美容家・美容ライターによるTweetが炎上

有名女性誌で執筆を手掛ける美容家・美容ライターの女性が、クリスマスの2018年12月25日にTwitterへ投稿し、その内容が大きな炎上に発展しています。

私が知っているモテる男の人たちに共通しているのは、フレンチ、中華、和食のだいたい3軒くらいを事前に予約しておき、女の子に「(予約していることは言わず)どれが食べたい?」と聞いて、スマートに入店できるようにしておくということ。

投稿に対しては、「飲食店のことを考えていない」「常識はずれだ」「迷惑であることがわかっていない」といったリプライが大半で、このTweetは削除されました。

翌日になり、以下3つの文章がTwitterに投稿されました。

※原文ママ

昨日の軽はずみな発言で不快な気持ちにさせてしまった方、大変申し訳ございませんでした。決してそのような行為を良いとは思っていません。本当にすみませんでした。

その方々は、予約をしてキャンセルすることになっても他の人に譲って空席が出ないようにしたり、予約も何日も前からずっとキープするのではなく、女の子に聞く直前にお店に空き状況を聞くような形をとっていて、お店には迷惑をかけないように配慮はしていました。ドタキャンやコースを頼んでいるにも

関わらずキャンセルする、などといったお店側の迷惑になるようなことはしていませんでした。言葉足らずだったこと、不快な気持ちにさせてしまったこと、お詫びいたします。すみませんでした。
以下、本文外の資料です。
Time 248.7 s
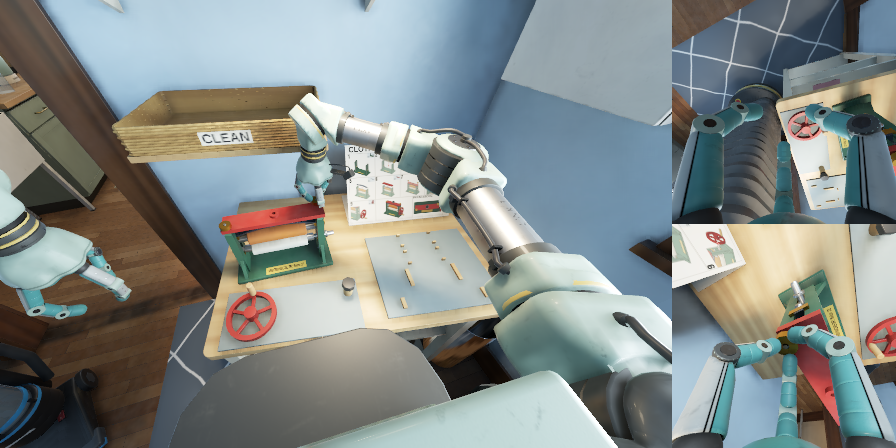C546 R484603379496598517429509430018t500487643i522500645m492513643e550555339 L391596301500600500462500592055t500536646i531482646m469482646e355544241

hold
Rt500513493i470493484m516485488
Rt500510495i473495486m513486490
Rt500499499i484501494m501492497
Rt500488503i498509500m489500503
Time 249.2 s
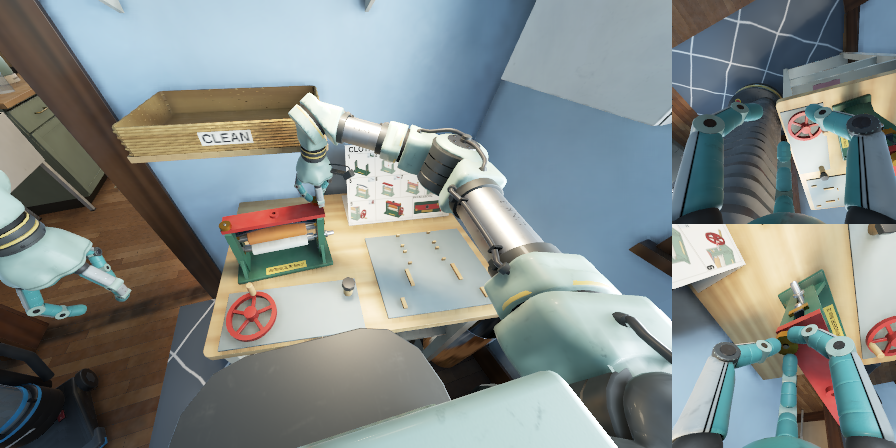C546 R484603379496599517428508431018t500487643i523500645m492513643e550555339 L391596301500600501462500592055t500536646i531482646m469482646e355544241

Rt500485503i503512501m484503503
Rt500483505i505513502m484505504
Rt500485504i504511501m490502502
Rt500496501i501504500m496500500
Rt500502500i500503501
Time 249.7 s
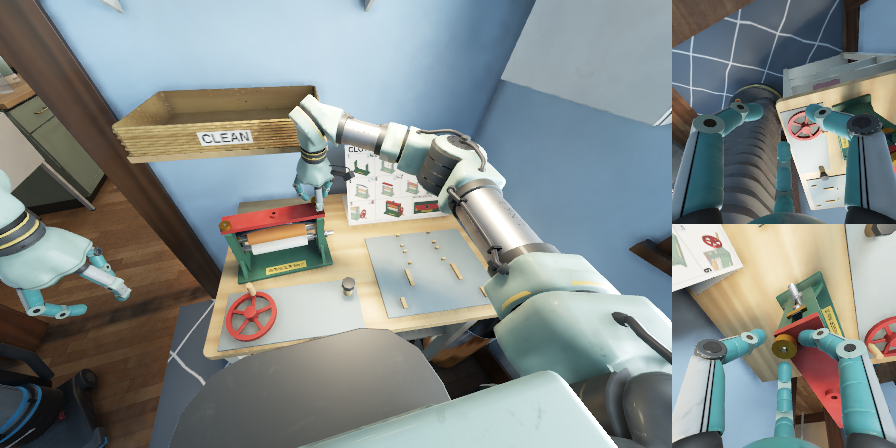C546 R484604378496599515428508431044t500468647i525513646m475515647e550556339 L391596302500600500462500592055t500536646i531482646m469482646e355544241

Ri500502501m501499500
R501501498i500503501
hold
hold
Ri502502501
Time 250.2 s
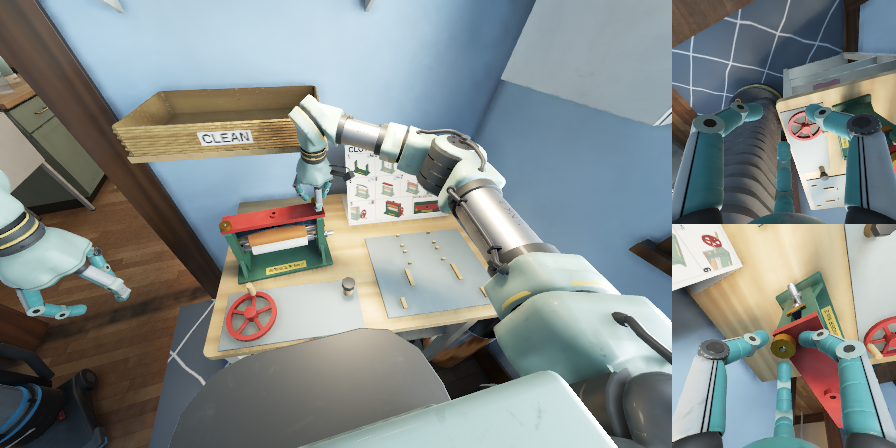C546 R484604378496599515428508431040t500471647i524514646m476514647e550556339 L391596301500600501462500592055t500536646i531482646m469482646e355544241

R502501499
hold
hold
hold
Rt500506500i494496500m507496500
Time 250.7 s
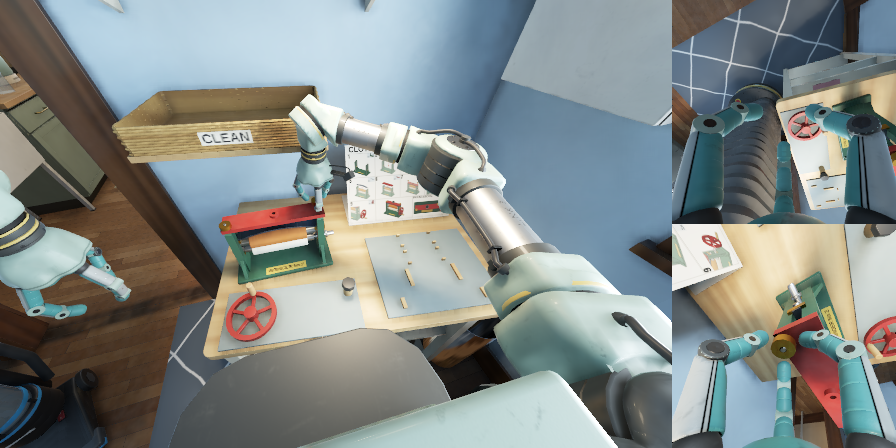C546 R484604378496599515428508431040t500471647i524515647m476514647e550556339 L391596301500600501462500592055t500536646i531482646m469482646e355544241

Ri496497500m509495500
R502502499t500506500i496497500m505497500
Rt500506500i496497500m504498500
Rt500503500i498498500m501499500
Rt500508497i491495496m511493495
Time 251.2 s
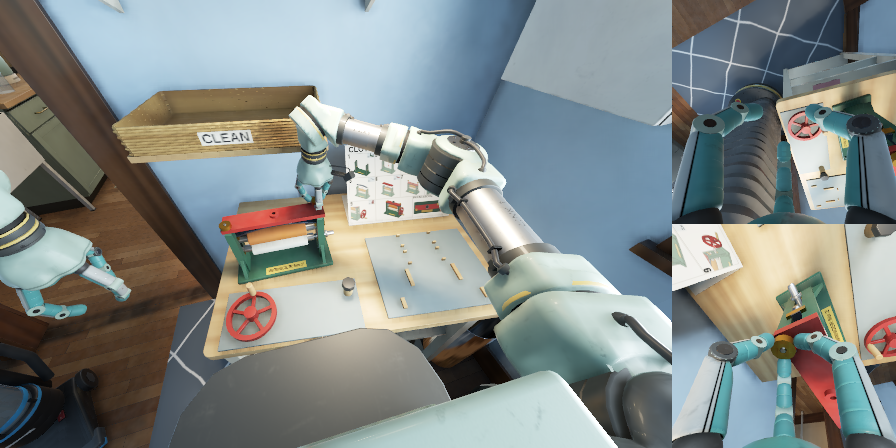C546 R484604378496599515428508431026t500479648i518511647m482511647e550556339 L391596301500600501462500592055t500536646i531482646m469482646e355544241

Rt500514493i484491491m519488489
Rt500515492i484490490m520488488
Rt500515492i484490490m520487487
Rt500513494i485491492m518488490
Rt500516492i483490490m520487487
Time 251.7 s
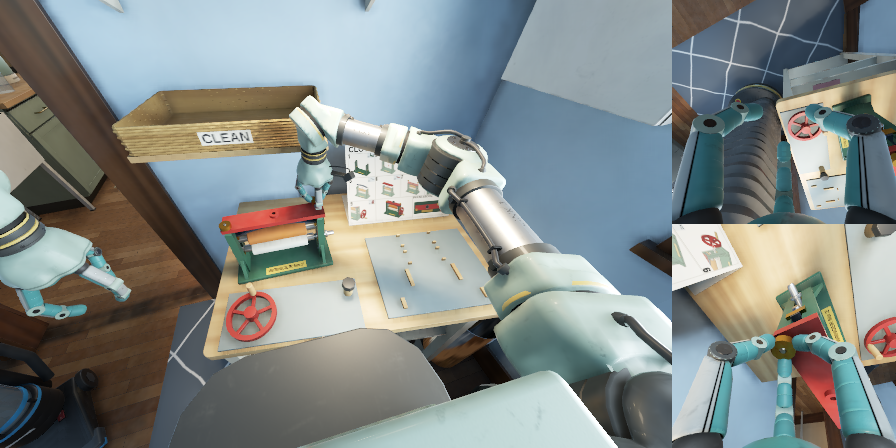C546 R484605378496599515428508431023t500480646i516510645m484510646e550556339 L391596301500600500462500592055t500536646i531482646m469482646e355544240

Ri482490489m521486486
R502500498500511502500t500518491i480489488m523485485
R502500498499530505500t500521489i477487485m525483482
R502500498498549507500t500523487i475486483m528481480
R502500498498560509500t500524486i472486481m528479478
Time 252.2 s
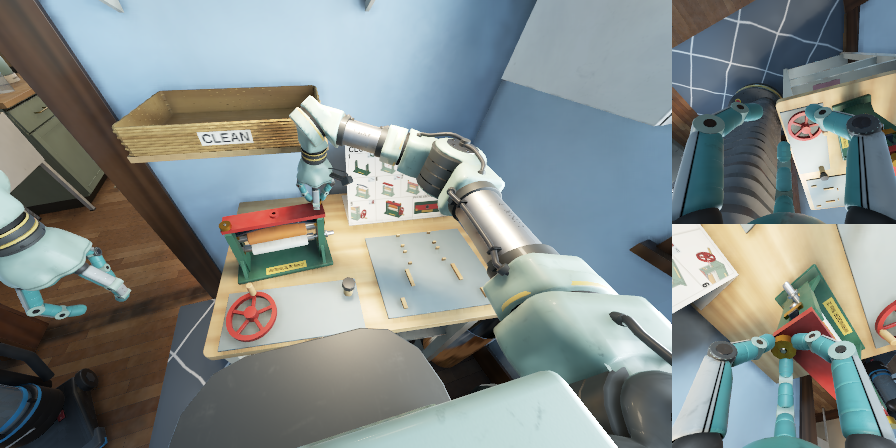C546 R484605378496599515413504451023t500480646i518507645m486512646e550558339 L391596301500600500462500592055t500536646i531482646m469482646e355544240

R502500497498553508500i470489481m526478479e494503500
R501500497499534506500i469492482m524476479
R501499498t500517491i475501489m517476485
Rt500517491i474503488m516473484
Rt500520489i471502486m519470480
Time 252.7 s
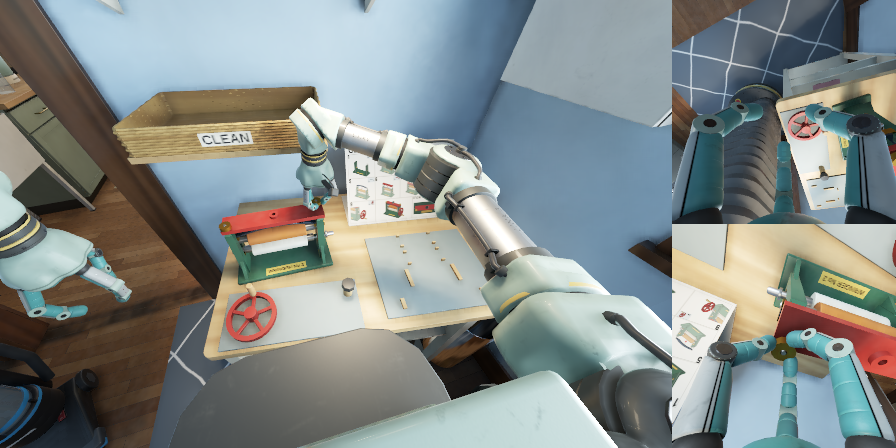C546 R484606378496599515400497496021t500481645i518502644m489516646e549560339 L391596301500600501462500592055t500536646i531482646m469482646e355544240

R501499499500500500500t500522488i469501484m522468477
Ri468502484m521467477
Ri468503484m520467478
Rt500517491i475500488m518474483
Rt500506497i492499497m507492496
謝罪を述べているものの「言い訳だ」「当初の内容と矛盾している」「飲食店に謝るべきだ」といった返信が多く、まだまだ沈静化する気配がありません。

<大反響があった食の炎上事件2018年 ワースト5>でも取り上げたように、ノーショー(無断キャンセル)やドタキャン(直前キャンセル)が今年大きな話題となっただけに、改めて何がいけないことであるのかを説明しなければならないと考えています。

私としてはノーショーやドタキャンの問題を取り上げて改善していきたいだけで、この方には個人的な恨みは何もなく、個人攻撃をしたいわけでもありません。したがって、ここでは関連リンクや具体的な表記は控えることにします。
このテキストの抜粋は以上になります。